The restaurant’s momentum draws the attention of the renowned food critic Anton Ego, whose past scathing review broke Gusteau’s heart. Ego announces that he will return to review the restaurant the following day, a moment that could make or break their newfound success. After a tense public moment, Linguini tries to claim credit for Remy’s cooking at a press conference, which fuels a rift between the human and the rat. The fallout sparks Remy’s sense of betrayal, prompting him to lead his clan on a raid into the restaurant’s pantries in a bid to reclaim what they’ve created.
Linguini hastens to apologize, but the raid has consequences: Ego’s forthcoming review is jeopardized, and Linguini wakes to find Remy and his clan expelled from the confines of the kitchen. A dramatic turn of events sees Skinner capture Remy, only to be quickly thwarted by Django and Émile, who come to the rat’s aid. Remy returns to the restaurant with a renewed sense of purpose, and Linguini ultimately shares Remy’s techniques with the staff, prompting a wave of resignations as the cooks refuse to be part of anything less than true collaboration.
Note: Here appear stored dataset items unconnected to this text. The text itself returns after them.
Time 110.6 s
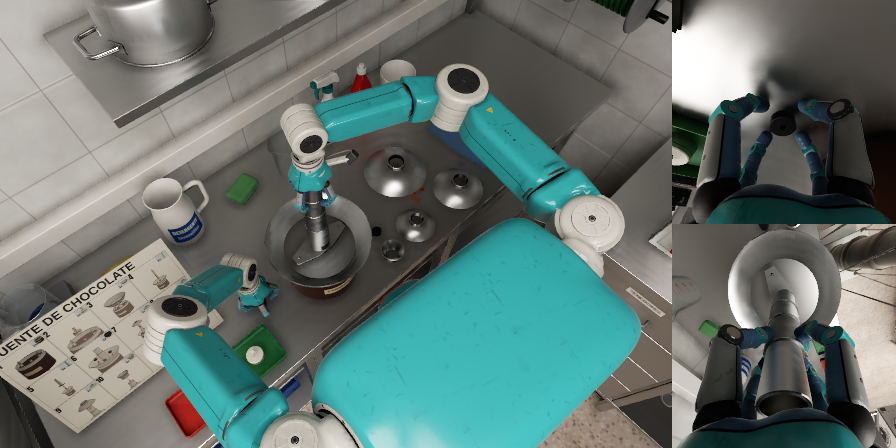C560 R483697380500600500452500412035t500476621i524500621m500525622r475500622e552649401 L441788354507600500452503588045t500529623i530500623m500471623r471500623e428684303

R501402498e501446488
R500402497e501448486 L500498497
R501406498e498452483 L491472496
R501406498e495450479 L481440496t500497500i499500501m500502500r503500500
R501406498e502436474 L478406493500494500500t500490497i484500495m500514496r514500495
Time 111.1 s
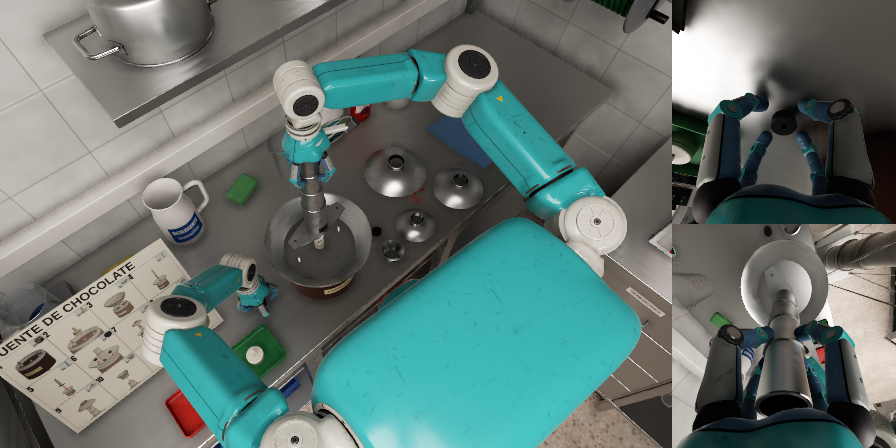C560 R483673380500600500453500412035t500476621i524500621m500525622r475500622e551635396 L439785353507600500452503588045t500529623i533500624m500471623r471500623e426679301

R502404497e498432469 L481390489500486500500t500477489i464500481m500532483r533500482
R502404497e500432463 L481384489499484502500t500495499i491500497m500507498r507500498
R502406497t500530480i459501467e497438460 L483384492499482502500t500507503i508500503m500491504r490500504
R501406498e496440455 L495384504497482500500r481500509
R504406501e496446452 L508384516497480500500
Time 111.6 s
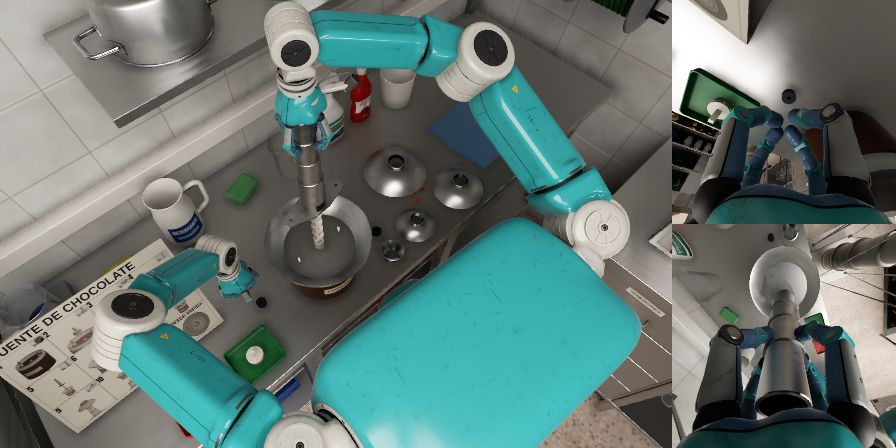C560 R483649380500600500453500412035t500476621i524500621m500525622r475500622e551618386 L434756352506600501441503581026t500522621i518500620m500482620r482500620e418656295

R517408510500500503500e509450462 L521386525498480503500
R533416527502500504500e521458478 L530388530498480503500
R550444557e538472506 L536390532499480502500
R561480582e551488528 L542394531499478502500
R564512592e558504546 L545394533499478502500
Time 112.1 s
Colette returns to the kitchen to lead the rat clan in the cooking under Remy’s direction, while Linguini waits tables in a bid to salvage what remains of his relationship with Colette and the restaurant. Skinner and a health inspector try to meddle, but the clever rats tie them up and lock them away in the pantry, removing one more obstacle on the path to success. A turning point arrives when Remy reveals to Colette a recipe card for ratatouille, and Colette begins to prepare the dish in the traditional, stew-like way. But Remy has a more refined vision: he recreates the delicate confit byaldi, a variation of ratatouille that layers thinly sliced vegetables on a plate, evoking in Ego the fond memories of his own mother’s cooking. Impressed and moved, Ego seeks out the chef, and when he is finally introduced to Remy, Ego is stunned to learn that the culinary genius behind the dish is not a human but a rat. The published review follows, praising the meal and suggesting that Ego has come to understand Gusteau’s motto in a deeply personal way without exposing the secret behind the chef.
In the aftermath, Skinner and the health inspector are released, but the damage to Gusteau’s is real: the restaurant is shut down, ego and reputation are bruised, and Ego’s career is derailed for a time. Yet a new partnership emerges from the chaos: Remy, Linguini, and Colette open a bistro called La Ratatouille, a venture that allows both human and rat to share in the kitchen’s artistry. Anton Ego becomes a patron and investor, drawn not just by the cuisine but by the idea that art and memory can be shared across divides. The rat colony finds a new home in the attic above the bistro, a place where their culinary dreams feel finally within reach and where the boundaries between species begin to blur in the most delicious way possible.
Anyone can cook.
This reimagined, richly warm narrative keeps faith with the original beats while expanding the emotional texture and the relationships that drive the story forward, celebrating creativity, loyalty, and the surprising legitimacy of a rat who refuses to accept the limits others have placed on him.